Habían disparado las salvas. La bandera de Pellew fue enarbolada y el Tonnant se hizo a la mar para iniciar el bloqueo de Rochefort. El Dreadnought había izado la bandera del almirante Parker, y las banderas habían recibido trece salvas como saludo de cada barco. Desde sus colinas los franceses tenían que haber visto el humo y oído los disparos, y los oficiales navales que había entre ellos seguramente habrían deducido que otro contraalmirante se había unido a la flota del canal, y habrían sacudido la cabeza un poco tristemente ante esta prueba más de que la marina británica estaba incrementando su supremacía sobre la francesa, en la pugna para crear una gran potencia marítima.
Hornblower, atisbando el Goulet por encima de las formas negras de las Jovencitas, podía contar los barcos de guerra unidos a sus anclas en los fondeaderos de Brest. Dieciocho buques de línea y siete fragatas, pero con tripulaciones bajo mínimos y escasez de avituallamientos; no podían competir con los quince soberbios buques de la línea de Cornwallis que les esperaban fuera, cada día más eficientes y con la moral alta. Nelson en Tolon y ahora Pellew en Rochefort, de forma similar, desafiaban a unos escuadrones franceses inferiores, y bajo su protección las flotas mercantes de Bretaña surcaban los mares sin ser molestadas excepto por corsarios… y la propia flota mercante, agrupada en nutridos convoys, recibía constantes aproximaciones de escuadrones británicos, con una fuerza total que incluso excedía la de las flotas de bloqueo. Cordajes y cáñamo, madera, hierro y cobre, trementina y sal, algodón y nitrato, todo podía pasar libremente a las islas británicas y ser libremente distribuido en torno a ellos, manteniendo los astilleros en constante actividad, mientras que los astilleros franceses estaban condenados a la inactividad, a la gangrena que sigue a un corte de circulación.
Pero la situación, sin embargo, no carecía de peligro. Bonaparte tenía doscientos mil soldados estacionados a lo largo de la costa del canal, el ejército más formidable del mundo, y reuniéndose en los puertos del canal, desde Saint Malo a Ostende y aún más allá, estaba una flotilla de siete mil barcos de fondo plano. El almirante Keith con sus fragatas, respaldado por unos pocos buques de línea, mantenía seguro el canal contra la amenaza de Bonaparte. No existía ninguna oportunidad de invasión mientras Inglaterra mantuviera el dominio naval del canal. Y sin embargo, aquel dominio era precario en algún aspecto. Si los dieciocho barcos de línea en fondeadero de Brest podían escapar, rodear Ushant y subir por el canal mientras Cornwallis se encontraba distraído por alguna maniobra, Keith podía ser expulsado, e incluso destruido. Tres días bastarían para embarcar el ejército de Bonaparte y cruzar el canal, y Bonaparte podría proclamar decretos desde el castillo de Windsor como ya había hecho desde Milán y Bruselas. Cornwallis y su escuadrón, el Hotspur y sus colegas más poderosos eran precisamente los que lo hacían imposible. Un momento de descuido, un movimiento en falso y la bandera tricolor podía ondear en la Torre de Londres.

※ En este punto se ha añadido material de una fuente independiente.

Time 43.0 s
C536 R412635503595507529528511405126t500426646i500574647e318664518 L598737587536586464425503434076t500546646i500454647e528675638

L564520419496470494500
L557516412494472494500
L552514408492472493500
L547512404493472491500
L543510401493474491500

Hornblower examinaba los barcos en los fondeaderos de Brest y cuando lo hacía era muy consciente de que la rutina de aquella mañana era la última e insolente expresión del poderío de Inglaterra en los mares. Inglaterra tenía un corazón, un cerebro, un brazo, y él y el Hotspur eran la yema del último dedo de aquel largo brazo. Diecinueve barcos de línea anclados, dos de ellos navíos de triple cubierta. Siete fragatas. Eran los únicos que había visto el día antes. Ninguno había intentado deslizarse sin ser notado durante la noche, por el pasaje de los Cuatro o el Raz.
—¡Señor Foreman! Señales al buque insignia, por favor. «Enemigo anclado. Situación invariable».

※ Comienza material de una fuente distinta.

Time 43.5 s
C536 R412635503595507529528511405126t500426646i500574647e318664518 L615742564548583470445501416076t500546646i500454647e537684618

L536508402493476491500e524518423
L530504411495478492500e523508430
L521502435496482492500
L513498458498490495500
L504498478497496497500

Foreman había hecho ya varias veces aquella misma señal, pero, mientras Hornblower le miraba discretamente, comprobó los números en el libro de señales. Foreman debía conocer las mil señales arbitrarias de memoria, pero era mejor, si tenía tiempo, comprobar lo que su memoria le dictaba. Un error en un dígito podía significar enviar el aviso de que el enemigo se acercaba.
—Señal recibida, señor —informó Foreman.
—Muy bien.
Poole, como oficial de guardia, tomó nota del incidente en el cuaderno de bitácora provisional. Los hombres estaban limpiando la cubierta, el sol se elevaba en el horizonte. Era un hermoso día y prometía ser aún mejor.

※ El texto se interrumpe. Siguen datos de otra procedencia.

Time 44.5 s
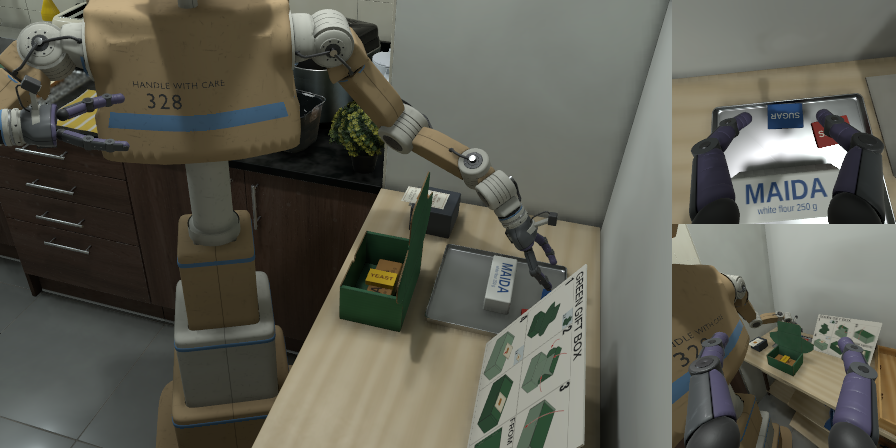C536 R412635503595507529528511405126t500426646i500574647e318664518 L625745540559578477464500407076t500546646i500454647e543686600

—Siete campanadas, señor —informó Prowse.
Sólo media hora más de reflujo; era el momento de retirarse de aquella costa sotavento antes de que la marea empezara a subir.
—¡Señor Poole! Vire a sotavento, por favor. Rumbo oeste cuarta al noroeste.
—Buenos días, señor.
—Buenos días, señor Bush.
Bush sabía que no debía enzarzarse en conversaciones intrascendentes. Así podía dedicar su atención a vigilar lo bien que los hombres braceaban la gavia, y cómo maniobraba Poole el barco cuando se hinchaban las gavias. Hornblower observó toda la costa norte, mirando como siempre por si había alguna señal de cambio. Su atención estaba concentrada en el cerro más allá del cual el capitán Jones había encontrado la muerte, cuando Poole informó de nuevo.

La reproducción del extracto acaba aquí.